AFP, PARIS  - The International Automobile Federation meets Tuesday to rule on the future of its president Max Mosley after he became embroiled in a sado-masochist sex scandal.

Mosley, 68, who was featured in a video widely circulated on the Internet showing him being beaten by prostitutes, is to seek a vote of confidence from the FIA governing body to enable him to carry on as president of international motor sport's ruling body.

But there is mounting pressure for Mosley to go, particularly from auto industry giants such as BMW, Mercedes, Toyota and Honda who fear for their image and sponsorship money.

Formula One boss Bernie Ecclestone has joined the clamour against his longtime friend.

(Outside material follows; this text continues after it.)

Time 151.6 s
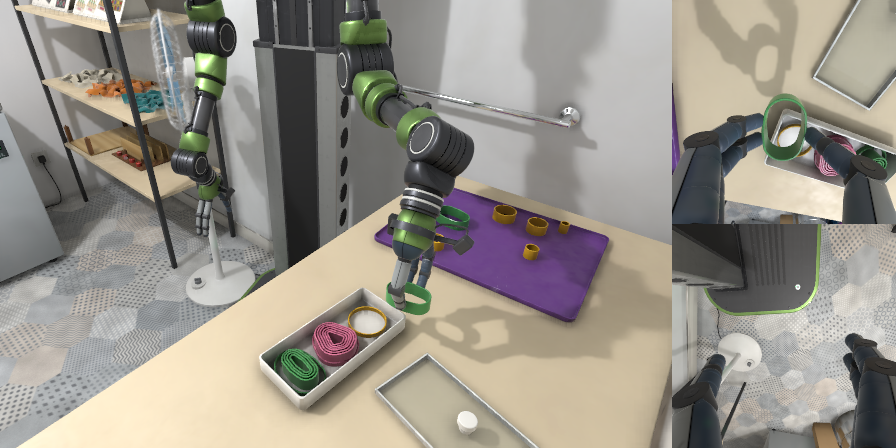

"He should go out of responsibility for the institution he represents," Ecclestone told the Daily Telegraph in an interview published Saturday.

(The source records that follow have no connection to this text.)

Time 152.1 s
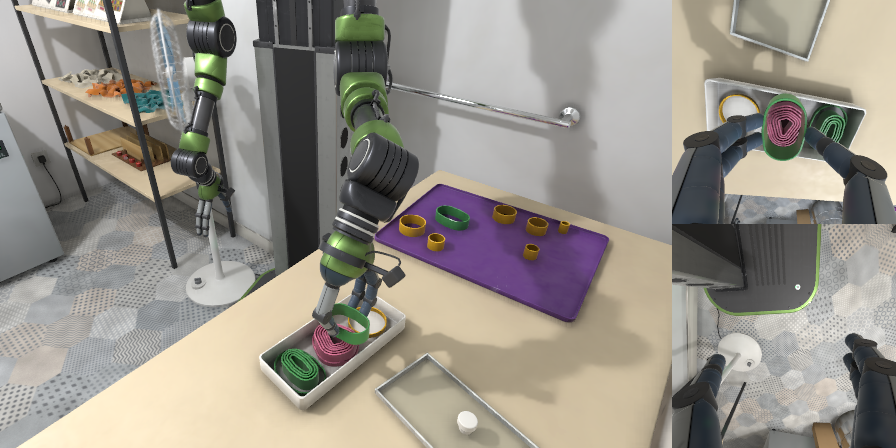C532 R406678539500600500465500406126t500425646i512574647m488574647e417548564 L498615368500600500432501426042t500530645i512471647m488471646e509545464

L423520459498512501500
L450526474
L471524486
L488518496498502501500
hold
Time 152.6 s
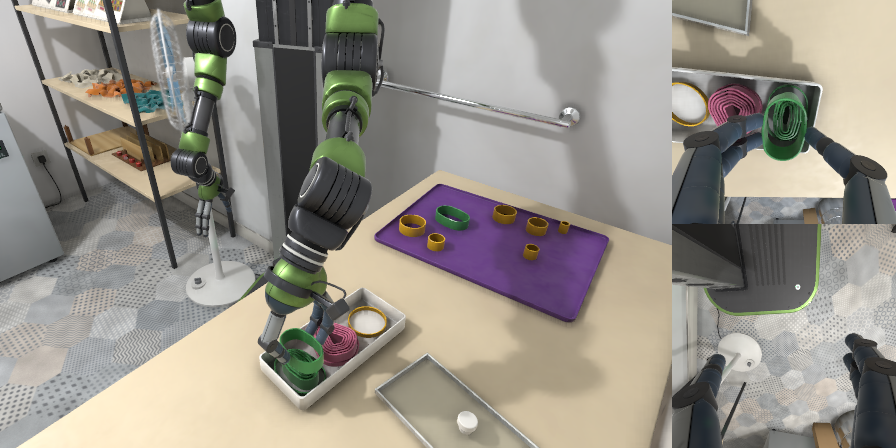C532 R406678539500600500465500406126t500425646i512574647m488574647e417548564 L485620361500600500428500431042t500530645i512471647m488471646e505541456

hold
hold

"Everyone I speak to in a position of authority in F1 says he should go. It's regretful he's not made this decision."

"The general feeling is that people would no longer be comfortable speaking to him in the same way," he said.

Mosley has admitted taking part in the orgy with five prostitute but denied reports that there were Nazi connotations involved and has launched a legal action against the British newspaper, the News of the World.

But many Formula One teams have spoken out against Mosley's conduct and Ecclestone said. "Since the story broke I have been under enormous pressure from the people who invest in Formula One, sponsors and manufacturers, over this issue."

Mosley has been the FIA president for 17 years. But its member clubs say the governing body has now been badly damaged by the scandal.

Nearly 20 of the 219 national member clubs have called for Mosley's resignation.

The president is to speak to a special general assembly of the FIA at the association's grand Paris headquarters before a vote of confidence is held.

Mosley still has wide support among small national federations and could get enough votes to stay in office until the end of his mandate in October 2009.

This is what he wants. He has offered to give up any official representative duties during that time.

Mosley could also offer to stand down at the FIA's next regular general assembly in November. This is what Ecclestone has advised him to do.

If he loses the vote, could be forced to resign straight away and many members are already looking for a successor.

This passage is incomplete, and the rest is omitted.